Analyzing Acasti Pharma (NASDAQ:ACST) and Annexon (NASDAQ:ANNX)

Acasti Pharma (NASDAQ:ACSTGet Free Report) and Annexon (NASDAQ:ANNXGet Free Report) are both small-cap medical companies, but which is the superior investment? We will contrast the two businesses based on the strength of their profitability, risk, dividends, valuation, analyst recommendations, earnings and institutional ownership.

Valuation & Earnings

This table compares Acasti Pharma and Annexon”s revenue, earnings per share (EPS) and valuation.

Gross Revenue Price/Sales Ratio Net Income Earnings Per Share Price/Earnings Ratio
Acasti Pharma N/A N/A -$12.85 million ($1.44) -2.34
Annexon N/A N/A -$134.24 million ($1.05) -4.91

Annexon is trading at a lower price-to-earnings ratio than Acasti Pharma, indicating that it is currently the more affordable of the two stocks.

Insider and Institutional Ownership

6.1% of Acasti Pharma shares are owned by institutional investors. 13.5% of Acasti Pharma shares are owned by insiders. Comparatively, 12.7% of Annexon shares are owned by insiders. Strong institutional ownership is an indication that hedge funds, large money managers and endowments believe a stock is poised for long-term growth.

Analyst Ratings

This is a summary of recent ratings and price targets for Acasti Pharma and Annexon, as provided by MarketBeat.

Sell Ratings Hold Ratings Buy Ratings Strong Buy Ratings Rating Score
Acasti Pharma 0 0 2 0 3.00
Annexon 0 0 6 0 3.00

Acasti Pharma currently has a consensus target price of $10.00, indicating a potential upside of 196.74%. Annexon has a consensus target price of $15.80, indicating a potential upside of 206.20%. Given Annexon’s higher probable upside, analysts plainly believe Annexon is more favorable than Acasti Pharma.

Risk & Volatility

Acasti Pharma has a beta of 1.52, indicating that its share price is 52% more volatile than the S&P 500. Comparatively, Annexon has a beta of 1.23, indicating that its share price is 23% more volatile than the S&P 500.

Profitability

This table compares Acasti Pharma and Annexon’s net margins, return on equity and return on assets.

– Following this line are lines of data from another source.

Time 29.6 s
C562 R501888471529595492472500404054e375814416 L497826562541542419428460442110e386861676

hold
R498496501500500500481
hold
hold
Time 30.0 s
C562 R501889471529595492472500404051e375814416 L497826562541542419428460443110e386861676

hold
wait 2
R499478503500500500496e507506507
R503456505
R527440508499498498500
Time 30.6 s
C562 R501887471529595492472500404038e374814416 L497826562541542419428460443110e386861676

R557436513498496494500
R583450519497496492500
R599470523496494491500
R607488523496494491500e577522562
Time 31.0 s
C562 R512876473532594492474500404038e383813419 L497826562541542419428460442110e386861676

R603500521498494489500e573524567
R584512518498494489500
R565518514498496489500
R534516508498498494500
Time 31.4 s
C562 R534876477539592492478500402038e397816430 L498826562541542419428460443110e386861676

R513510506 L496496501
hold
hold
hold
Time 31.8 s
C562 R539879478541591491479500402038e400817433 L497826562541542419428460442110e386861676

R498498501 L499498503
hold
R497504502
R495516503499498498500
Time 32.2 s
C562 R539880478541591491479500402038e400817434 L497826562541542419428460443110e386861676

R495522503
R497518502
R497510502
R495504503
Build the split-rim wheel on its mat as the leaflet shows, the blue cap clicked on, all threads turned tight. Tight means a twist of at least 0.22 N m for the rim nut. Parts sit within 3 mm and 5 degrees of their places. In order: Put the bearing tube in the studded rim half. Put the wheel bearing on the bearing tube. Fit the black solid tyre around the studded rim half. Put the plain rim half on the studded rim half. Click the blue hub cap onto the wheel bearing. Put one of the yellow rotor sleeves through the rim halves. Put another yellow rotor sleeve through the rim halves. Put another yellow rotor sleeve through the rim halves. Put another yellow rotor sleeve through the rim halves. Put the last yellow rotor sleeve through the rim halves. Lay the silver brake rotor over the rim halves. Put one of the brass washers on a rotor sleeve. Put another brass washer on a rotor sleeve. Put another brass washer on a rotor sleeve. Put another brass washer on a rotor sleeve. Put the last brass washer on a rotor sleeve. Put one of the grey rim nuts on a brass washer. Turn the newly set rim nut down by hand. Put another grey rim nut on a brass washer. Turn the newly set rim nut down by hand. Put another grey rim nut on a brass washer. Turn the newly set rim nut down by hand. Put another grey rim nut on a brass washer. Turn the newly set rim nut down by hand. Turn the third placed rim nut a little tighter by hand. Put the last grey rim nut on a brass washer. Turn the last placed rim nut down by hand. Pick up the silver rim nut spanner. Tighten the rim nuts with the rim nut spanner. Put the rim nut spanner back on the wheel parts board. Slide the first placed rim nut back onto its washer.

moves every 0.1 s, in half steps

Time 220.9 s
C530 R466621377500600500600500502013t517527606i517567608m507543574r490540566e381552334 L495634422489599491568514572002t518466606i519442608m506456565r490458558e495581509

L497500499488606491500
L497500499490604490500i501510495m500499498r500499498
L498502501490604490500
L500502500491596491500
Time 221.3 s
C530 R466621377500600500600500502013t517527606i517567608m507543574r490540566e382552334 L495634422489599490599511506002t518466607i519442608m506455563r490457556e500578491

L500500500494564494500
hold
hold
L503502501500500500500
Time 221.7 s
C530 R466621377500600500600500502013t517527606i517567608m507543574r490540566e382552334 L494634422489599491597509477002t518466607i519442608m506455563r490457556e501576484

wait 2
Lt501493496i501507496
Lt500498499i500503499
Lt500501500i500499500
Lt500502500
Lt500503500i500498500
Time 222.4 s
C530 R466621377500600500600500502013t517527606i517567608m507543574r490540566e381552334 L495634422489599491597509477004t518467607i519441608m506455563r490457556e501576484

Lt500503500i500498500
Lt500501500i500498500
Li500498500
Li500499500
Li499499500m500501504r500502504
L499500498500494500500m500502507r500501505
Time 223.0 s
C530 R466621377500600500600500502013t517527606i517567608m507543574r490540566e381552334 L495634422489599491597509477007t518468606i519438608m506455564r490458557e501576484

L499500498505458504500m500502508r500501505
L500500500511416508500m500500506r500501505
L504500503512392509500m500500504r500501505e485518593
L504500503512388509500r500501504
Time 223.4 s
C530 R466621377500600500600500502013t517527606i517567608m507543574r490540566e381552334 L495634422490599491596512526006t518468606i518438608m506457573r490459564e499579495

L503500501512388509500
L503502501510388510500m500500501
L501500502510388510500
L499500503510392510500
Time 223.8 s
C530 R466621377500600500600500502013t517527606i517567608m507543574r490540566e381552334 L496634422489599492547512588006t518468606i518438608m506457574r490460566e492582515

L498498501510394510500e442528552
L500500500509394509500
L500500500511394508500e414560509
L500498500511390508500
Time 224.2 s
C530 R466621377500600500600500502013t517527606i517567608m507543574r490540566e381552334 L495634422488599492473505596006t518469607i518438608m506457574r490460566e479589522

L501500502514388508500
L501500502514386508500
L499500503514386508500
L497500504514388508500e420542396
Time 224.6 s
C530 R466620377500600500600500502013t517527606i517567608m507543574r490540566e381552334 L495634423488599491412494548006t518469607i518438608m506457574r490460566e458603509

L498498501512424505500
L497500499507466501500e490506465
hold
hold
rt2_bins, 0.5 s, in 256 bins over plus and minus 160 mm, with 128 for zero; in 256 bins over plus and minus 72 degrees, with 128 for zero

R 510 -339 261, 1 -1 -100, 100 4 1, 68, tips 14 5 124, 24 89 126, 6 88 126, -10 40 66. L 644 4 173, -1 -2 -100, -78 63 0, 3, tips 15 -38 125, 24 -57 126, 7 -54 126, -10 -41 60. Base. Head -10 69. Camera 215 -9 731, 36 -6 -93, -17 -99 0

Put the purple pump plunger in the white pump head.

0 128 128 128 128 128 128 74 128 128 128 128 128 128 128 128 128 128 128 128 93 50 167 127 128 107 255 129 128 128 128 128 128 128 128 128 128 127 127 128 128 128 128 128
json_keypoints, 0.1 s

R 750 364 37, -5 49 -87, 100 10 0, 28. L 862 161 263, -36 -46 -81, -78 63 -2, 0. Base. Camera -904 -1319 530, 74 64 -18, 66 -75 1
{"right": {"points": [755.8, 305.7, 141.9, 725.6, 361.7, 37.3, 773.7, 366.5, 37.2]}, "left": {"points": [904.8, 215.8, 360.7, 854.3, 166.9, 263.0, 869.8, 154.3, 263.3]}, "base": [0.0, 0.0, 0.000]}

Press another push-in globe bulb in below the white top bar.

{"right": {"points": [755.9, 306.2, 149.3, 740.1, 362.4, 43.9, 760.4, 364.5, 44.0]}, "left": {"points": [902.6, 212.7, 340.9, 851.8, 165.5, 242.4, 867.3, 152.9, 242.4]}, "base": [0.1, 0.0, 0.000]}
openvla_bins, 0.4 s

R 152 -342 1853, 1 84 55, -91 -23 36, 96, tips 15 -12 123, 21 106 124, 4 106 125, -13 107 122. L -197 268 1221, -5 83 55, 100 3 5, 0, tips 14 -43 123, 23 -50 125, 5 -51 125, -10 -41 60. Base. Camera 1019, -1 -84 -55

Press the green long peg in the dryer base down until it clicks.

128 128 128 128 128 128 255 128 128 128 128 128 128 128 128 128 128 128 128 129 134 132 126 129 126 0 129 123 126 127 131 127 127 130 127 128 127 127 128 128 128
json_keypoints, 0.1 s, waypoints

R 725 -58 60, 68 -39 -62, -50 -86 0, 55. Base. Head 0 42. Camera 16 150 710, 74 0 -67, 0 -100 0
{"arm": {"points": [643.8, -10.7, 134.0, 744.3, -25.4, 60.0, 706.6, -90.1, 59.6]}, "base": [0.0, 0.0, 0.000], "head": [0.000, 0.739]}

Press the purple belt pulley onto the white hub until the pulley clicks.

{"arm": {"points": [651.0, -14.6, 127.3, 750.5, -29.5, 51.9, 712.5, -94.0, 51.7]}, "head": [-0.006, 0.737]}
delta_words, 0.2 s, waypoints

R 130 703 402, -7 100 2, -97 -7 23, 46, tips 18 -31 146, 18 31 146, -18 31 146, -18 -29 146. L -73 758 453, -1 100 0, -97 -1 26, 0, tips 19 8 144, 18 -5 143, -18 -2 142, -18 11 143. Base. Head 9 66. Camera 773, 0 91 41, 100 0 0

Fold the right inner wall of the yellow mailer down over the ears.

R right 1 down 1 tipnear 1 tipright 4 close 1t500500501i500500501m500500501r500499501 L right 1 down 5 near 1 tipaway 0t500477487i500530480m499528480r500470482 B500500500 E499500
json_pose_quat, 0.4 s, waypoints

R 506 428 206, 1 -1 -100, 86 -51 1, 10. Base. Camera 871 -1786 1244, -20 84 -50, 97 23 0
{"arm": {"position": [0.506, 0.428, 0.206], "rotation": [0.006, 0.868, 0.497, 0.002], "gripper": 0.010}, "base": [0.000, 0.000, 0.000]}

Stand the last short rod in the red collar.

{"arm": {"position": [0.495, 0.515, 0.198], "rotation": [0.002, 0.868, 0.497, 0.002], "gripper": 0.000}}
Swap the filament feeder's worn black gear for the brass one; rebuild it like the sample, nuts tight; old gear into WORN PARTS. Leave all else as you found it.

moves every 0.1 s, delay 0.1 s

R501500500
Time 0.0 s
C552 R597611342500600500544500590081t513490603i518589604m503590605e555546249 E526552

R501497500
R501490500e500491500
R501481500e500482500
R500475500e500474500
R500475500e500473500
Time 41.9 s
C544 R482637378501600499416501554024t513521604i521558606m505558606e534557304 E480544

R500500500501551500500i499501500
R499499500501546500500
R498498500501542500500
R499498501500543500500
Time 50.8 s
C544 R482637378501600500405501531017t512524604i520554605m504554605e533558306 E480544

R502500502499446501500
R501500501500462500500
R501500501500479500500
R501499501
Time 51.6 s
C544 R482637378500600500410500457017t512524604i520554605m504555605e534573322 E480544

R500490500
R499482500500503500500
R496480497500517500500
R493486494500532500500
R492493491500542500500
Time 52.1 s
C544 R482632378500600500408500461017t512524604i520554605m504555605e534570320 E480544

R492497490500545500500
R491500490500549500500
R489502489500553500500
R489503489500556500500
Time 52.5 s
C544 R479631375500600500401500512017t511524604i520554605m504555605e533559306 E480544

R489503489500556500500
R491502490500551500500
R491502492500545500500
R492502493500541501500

Net Margins Return on Equity Return on Assets
Acasti Pharma N/A -13.61% -11.56%
Annexon N/A -38.99% -33.90%

Summary

Acasti Pharma beats Annexon on 7 of the 10 factors compared between the two stocks.

About Acasti Pharma

(Get Free Report)

Acasti Pharma Inc. engages in the development and commercialization of pharmaceutical products for rare and orphan diseases in Canada. The company's lead product candidate is the GTX-104, an intravenous infusion to treat subarachnoid hemorrhage. It also develops GTX-102, an oral mucosal spray for the treatment of ataxia-telangiectasia; and GTX-101, a topical bioadhesive film-forming bupivacaine spray for postherpetic neuralgia. The company was incorporated in 2002 and is headquartered in Laval, Canada.

About Annexon

(Get Free Report)

Annexon, Inc., a clinical-stage biopharmaceutical company, discovers and develops medicines for treating inflammatory-related diseases. Its lead candidate is ANX005, an investigational full-length monoclonal antibody, which is in Phase 3 clinical trial for the treatment of patients with guillain-barré syndrome; completed Phase II clinical trial for treating Huntington's disease; and in Phase II clinical trial for the treatment of amyotrophic lateral sclerosis. The company is also developing ANX007, an antigen-binding fragment (Fab) that is in Phase 3 program for the treatment of patients with geographic atrophy; and ANX1502, a novel oral small molecule inhibitor, which is in Phase 1 clinical trials for autoimmune indications. In addition, it develops ANX009, a C1q-blocking Fab that is in Phase I clinical trial for treating patients with lupus nephritis. The company was incorporated in 2011 and is headquartered in Brisbane, California.